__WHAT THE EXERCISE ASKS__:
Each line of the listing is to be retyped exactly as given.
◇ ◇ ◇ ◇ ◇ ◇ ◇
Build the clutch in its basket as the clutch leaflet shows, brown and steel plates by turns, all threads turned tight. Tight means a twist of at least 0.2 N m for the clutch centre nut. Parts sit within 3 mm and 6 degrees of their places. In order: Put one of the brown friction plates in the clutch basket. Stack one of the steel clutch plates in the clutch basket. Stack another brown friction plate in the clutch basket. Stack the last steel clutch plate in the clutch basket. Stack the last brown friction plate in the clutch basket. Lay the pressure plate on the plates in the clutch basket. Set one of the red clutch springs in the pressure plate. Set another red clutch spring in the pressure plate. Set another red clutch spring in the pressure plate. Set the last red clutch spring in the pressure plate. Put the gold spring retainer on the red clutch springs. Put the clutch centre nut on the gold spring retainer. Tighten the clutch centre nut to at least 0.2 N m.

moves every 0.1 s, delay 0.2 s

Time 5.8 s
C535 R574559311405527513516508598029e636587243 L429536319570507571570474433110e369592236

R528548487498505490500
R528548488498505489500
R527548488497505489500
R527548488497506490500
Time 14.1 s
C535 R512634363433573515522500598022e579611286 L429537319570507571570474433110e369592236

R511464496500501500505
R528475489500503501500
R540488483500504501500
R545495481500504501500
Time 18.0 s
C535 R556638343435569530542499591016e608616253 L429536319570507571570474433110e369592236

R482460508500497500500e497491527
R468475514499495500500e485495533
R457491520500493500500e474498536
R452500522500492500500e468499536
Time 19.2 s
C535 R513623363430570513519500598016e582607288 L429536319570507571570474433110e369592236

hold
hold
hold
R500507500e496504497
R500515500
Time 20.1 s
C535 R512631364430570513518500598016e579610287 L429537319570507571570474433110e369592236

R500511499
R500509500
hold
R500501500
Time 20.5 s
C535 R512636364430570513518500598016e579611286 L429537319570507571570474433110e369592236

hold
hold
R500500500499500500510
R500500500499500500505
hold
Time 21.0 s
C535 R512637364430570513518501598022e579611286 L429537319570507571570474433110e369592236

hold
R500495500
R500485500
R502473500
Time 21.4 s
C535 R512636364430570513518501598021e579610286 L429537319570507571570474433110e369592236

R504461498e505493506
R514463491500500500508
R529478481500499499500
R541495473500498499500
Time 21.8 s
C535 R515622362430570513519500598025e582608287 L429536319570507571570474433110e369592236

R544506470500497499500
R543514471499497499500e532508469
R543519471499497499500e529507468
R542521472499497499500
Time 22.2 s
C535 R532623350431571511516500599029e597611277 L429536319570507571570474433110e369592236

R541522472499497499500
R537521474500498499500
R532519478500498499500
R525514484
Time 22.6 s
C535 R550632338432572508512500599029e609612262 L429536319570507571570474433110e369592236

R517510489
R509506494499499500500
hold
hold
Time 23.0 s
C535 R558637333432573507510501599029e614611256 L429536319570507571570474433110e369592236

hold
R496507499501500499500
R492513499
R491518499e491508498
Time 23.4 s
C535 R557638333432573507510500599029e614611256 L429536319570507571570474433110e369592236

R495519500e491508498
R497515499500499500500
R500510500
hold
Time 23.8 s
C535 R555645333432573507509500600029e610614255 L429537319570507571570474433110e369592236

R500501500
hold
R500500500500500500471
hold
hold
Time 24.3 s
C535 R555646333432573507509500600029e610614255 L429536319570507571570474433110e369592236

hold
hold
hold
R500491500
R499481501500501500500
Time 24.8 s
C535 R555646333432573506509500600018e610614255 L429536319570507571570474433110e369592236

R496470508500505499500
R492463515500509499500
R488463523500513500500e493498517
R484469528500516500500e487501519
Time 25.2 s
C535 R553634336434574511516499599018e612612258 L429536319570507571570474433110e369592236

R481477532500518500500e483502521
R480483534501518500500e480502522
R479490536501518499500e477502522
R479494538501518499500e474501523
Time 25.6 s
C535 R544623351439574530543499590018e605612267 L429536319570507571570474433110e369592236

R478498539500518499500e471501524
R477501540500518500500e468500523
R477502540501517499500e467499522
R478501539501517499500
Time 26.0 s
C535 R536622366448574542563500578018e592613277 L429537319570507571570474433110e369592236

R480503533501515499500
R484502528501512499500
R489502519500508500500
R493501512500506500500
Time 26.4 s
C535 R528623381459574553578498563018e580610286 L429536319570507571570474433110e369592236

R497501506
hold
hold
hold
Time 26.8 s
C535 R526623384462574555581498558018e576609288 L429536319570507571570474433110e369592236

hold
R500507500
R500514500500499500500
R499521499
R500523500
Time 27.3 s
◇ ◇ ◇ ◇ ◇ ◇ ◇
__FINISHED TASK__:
Build the clutch in its basket as the clutch leaflet shows, brown and steel plates by turns, all threads turned tight. Tight means a twist of at least 0.2 N m for the clutch centre nut. Parts sit within 3 mm and 6 degrees of their places. In order: Put one of the brown friction plates in the clutch basket. Stack one of the steel clutch plates in the clutch basket. Stack another brown friction plate in the clutch basket. Stack the last steel clutch plate in the clutch basket. Stack the last brown friction plate in the clutch basket. Lay the pressure plate on the plates in the clutch basket. Set one of the red clutch springs in the pressure plate. Set another red clutch spring in the pressure plate. Set another red clutch spring in the pressure plate. Set the last red clutch spring in the pressure plate. Put the gold spring retainer on the red clutch springs. Put the clutch centre nut on the gold spring retainer. Tighten the clutch centre nut to at least 0.2 N m.

moves every 0.1 s, delay 0.2 s

Time 5.8 s
C535 R574559311405527513516508598029e636587243 L429536319570507571570474433110e369592236

R528548487498505490500
R528548488498505489500
R527548488497505489500
R527548488497506490500
Time 14.1 s
C535 R512634363433573515522500598022e579611286 L429537319570507571570474433110e369592236

R511464496500501500505
R528475489500503501500
R540488483500504501500
R545495481500504501500
Time 18.0 s
C535 R556638343435569530542499591016e608616253 L429536319570507571570474433110e369592236

R482460508500497500500e497491527
R468475514499495500500e485495533
R457491520500493500500e474498536
R452500522500492500500e468499536
Time 19.2 s
C535 R513623363430570513519500598016e582607288 L429536319570507571570474433110e369592236

hold
hold
hold
R500507500e496504497
R500515500
Time 20.1 s
C535 R512631364430570513518500598016e579610287 L429537319570507571570474433110e369592236

R500511499
R500509500
hold
R500501500
Time 20.5 s
C535 R512636364430570513518500598016e579611286 L429537319570507571570474433110e369592236

hold
hold
R500500500499500500510
R500500500499500500505
hold
Time 21.0 s
C535 R512637364430570513518501598022e579611286 L429537319570507571570474433110e369592236

hold
R500495500
R500485500
R502473500
Time 21.4 s
C535 R512636364430570513518501598021e579610286 L429537319570507571570474433110e369592236

R504461498e505493506
R514463491500500500508
R529478481500499499500
R541495473500498499500
Time 21.8 s
C535 R515622362430570513519500598025e582608287 L429536319570507571570474433110e369592236

R544506470500497499500
R543514471499497499500e532508469
R543519471499497499500e529507468
R542521472499497499500
Time 22.2 s
C535 R532623350431571511516500599029e597611277 L429536319570507571570474433110e369592236

R541522472499497499500
R537521474500498499500
R532519478500498499500
R525514484
Time 22.6 s
C535 R550632338432572508512500599029e609612262 L429536319570507571570474433110e369592236

R517510489
R509506494499499500500
hold
hold
Time 23.0 s
C535 R558637333432573507510501599029e614611256 L429536319570507571570474433110e369592236

hold
R496507499501500499500
R492513499
R491518499e491508498
Time 23.4 s
C535 R557638333432573507510500599029e614611256 L429536319570507571570474433110e369592236

R495519500e491508498
R497515499500499500500
R500510500
hold
Time 23.8 s
C535 R555645333432573507509500600029e610614255 L429537319570507571570474433110e369592236

R500501500
hold
R500500500500500500471
hold
hold
Time 24.3 s
C535 R555646333432573507509500600029e610614255 L429536319570507571570474433110e369592236

hold
hold
hold
R500491500
R499481501500501500500
Time 24.8 s
C535 R555646333432573506509500600018e610614255 L429536319570507571570474433110e369592236

R496470508500505499500
R492463515500509499500
R488463523500513500500e493498517
R484469528500516500500e487501519
Time 25.2 s
C535 R553634336434574511516499599018e612612258 L429536319570507571570474433110e369592236

R481477532500518500500e483502521
R480483534501518500500e480502522
R479490536501518499500e477502522
R479494538501518499500e474501523
Time 25.6 s
C535 R544623351439574530543499590018e605612267 L429536319570507571570474433110e369592236

R478498539500518499500e471501524
R477501540500518500500e468500523
R477502540501517499500e467499522
R478501539501517499500
Time 26.0 s
C535 R536622366448574542563500578018e592613277 L429537319570507571570474433110e369592236

R480503533501515499500
R484502528501512499500
R489502519500508500500
R493501512500506500500
Time 26.4 s
C535 R528623381459574553578498563018e580610286 L429536319570507571570474433110e369592236

R497501506
hold
hold
hold
Time 26.8 s
C535 R526623384462574555581498558018e576609288 L429536319570507571570474433110e369592236

hold
R500507500
R500514500500499500500
R499521499
R500523500
Time 27.3 s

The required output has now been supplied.